I'm trying to find a more elegant way to reorder the elements of the Kronecker product $\text{vec}(\textbf{A})\text{vec}(\textbf{A})^T$ into those of $\textbf{A} \otimes \textbf{A}$, where $\textbf{A}$ is an $m \times m$ symmetric matrix.

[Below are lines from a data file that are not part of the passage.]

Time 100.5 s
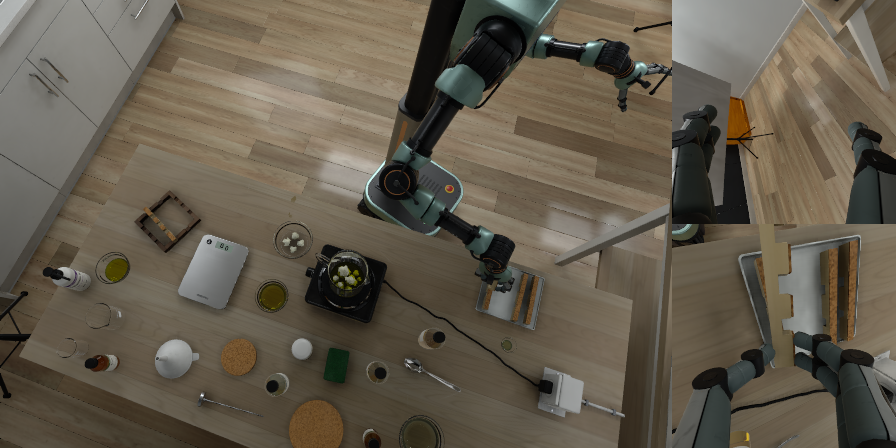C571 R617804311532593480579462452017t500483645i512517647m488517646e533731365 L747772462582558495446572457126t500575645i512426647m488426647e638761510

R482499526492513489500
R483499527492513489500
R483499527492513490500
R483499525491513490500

I have a solution that extracts each column of $\text{vec}(\textbf{A})\text{vec}(\textbf{A})^T$, reshapes it using the inverse-$\text{vec}$ operator, and positions the resulting block correctly in a matrix of zeros before summing over all the blocks:
$\textbf{A} \otimes \textbf{A} = \sum_{i=1}^m \sum_{j=1}^m \textbf{e}_i \textbf{e}_j^T \otimes \Big(\text{vec}(\textbf{I})^T \otimes \textbf{I}\Big) \Big(\textbf{I} \otimes \text{vec}(\textbf{A})\text{vec}(\textbf{A})^T (\textbf{e}_i \otimes \textbf{e}_j)\Big)$
where $\textbf{I}$ is the $m \times m$ identity matrix and $\textbf{e}_i$ is the $i$th column of $\textbf{I}$.
I'm now looking for a matrix expression that performs the same reordering, preferably without any summation, but certainly without having to expand and collapse the matrix.